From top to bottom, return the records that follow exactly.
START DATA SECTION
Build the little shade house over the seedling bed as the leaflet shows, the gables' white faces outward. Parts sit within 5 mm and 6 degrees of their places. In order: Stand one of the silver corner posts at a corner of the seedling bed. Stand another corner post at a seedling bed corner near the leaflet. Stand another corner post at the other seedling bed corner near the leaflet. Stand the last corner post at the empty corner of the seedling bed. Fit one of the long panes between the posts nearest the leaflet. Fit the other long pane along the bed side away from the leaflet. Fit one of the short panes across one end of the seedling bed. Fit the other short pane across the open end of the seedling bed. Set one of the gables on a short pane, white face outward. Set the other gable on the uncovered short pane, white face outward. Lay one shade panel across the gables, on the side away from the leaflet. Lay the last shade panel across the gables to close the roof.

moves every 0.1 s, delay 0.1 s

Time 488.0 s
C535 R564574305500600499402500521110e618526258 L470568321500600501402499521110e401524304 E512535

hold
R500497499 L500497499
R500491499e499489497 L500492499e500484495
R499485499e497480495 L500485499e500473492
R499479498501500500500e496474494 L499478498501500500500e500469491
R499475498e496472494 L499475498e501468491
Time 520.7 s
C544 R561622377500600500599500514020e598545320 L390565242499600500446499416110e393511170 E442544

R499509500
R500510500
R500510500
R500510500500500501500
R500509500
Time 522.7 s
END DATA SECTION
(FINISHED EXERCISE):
Build the little shade house over the seedling bed as the leaflet shows, the gables' white faces outward. Parts sit within 5 mm and 6 degrees of their places. In order: Stand one of the silver corner posts at a corner of the seedling bed. Stand another corner post at a seedling bed corner near the leaflet. Stand another corner post at the other seedling bed corner near the leaflet. Stand the last corner post at the empty corner of the seedling bed. Fit one of the long panes between the posts nearest the leaflet. Fit the other long pane along the bed side away from the leaflet. Fit one of the short panes across one end of the seedling bed. Fit the other short pane across the open end of the seedling bed. Set one of the gables on a short pane, white face outward. Set the other gable on the uncovered short pane, white face outward. Lay one shade panel across the gables, on the side away from the leaflet. Lay the last shade panel across the gables to close the roof.

moves every 0.1 s, delay 0.1 s

Time 488.0 s
C535 R564574305500600499402500521110e618526258 L470568321500600501402499521110e401524304 E512535

hold
R500497499 L500497499
R500491499e499489497 L500492499e500484495
R499485499e497480495 L500485499e500473492
R499479498501500500500e496474494 L499478498501500500500e500469491
R499475498e496472494 L499475498e501468491
Time 520.7 s
C544 R561622377500600500599500514020e598545320 L390565242499600500446499416110e393511170 E442544

R499509500
R500510500
R500510500
R500510500500500501500
R500509500
Time 522.7 s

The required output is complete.